Shader Performance on the Web and Mobile
Web games face a unique performance challenge: they must run in a browser sandbox on hardware ranging from powerful desktop GPUs to low-end mobile phone chipsets. A shader that runs smoothly on a discrete NVIDIA or AMD GPU may consume an entire frame budget on a mobile Adreno, Mali, or Apple GPU. Understanding where shader time goes and how to reduce it is essential for delivering a consistent experience across the devices your players actually use.
Profile GPU Performance with Browser Tools
Before optimizing, you need to measure. Guessing at performance bottlenecks is unreliable because GPU behavior is often counterintuitive. A shader that looks complex might run fast due to hardware-level optimizations, while a simple-looking shader with a few texture reads might be the actual bottleneck.
Chrome DevTools Performance panel shows frame timing, including how much time the GPU spends compositing. Long GPU composite times indicate that rendering (including shaders) is the bottleneck. The flame chart breaks down JavaScript execution, which helps distinguish between CPU-side overhead (uniform updates, buffer uploads, draw call submission) and GPU-side work (actual shader execution).
Spector.js captures an entire frame's WebGL call sequence and lets you inspect each draw call individually. You can see which shader program ran, what textures and uniforms were bound, how many triangles were drawn, and the state of the depth and blend settings. This level of detail reveals redundant state changes, unexpected shader switches, and draw calls that should not be happening. Spector.js is the closest thing to a full GPU profiler available in the browser environment.

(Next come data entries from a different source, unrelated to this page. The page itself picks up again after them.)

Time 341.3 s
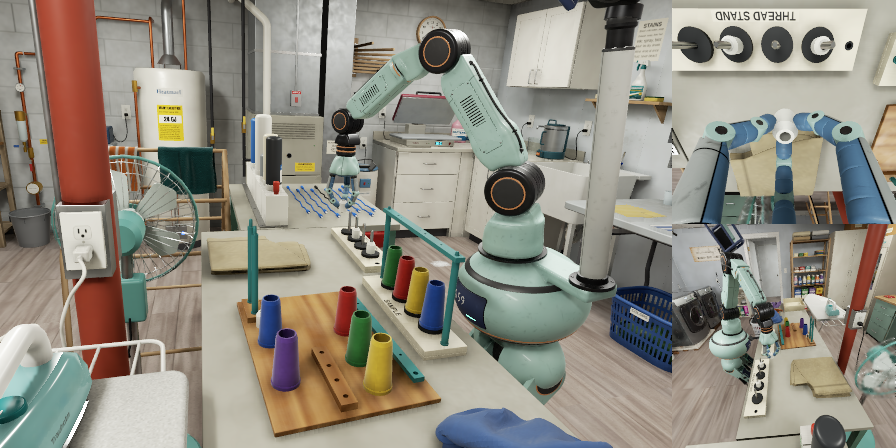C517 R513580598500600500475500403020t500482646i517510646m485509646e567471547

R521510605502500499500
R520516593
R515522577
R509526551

Engine-specific profilers provide higher-level information. Three.js's renderer.info reports draw calls, triangles, textures, and shader programs per frame. Babylon.js's built-in Inspector shows render time breakdown, active material count, and per-mesh rendering cost. Monitoring these values over time (especially when adding or modifying shader effects) reveals whether a change helped or hurt performance.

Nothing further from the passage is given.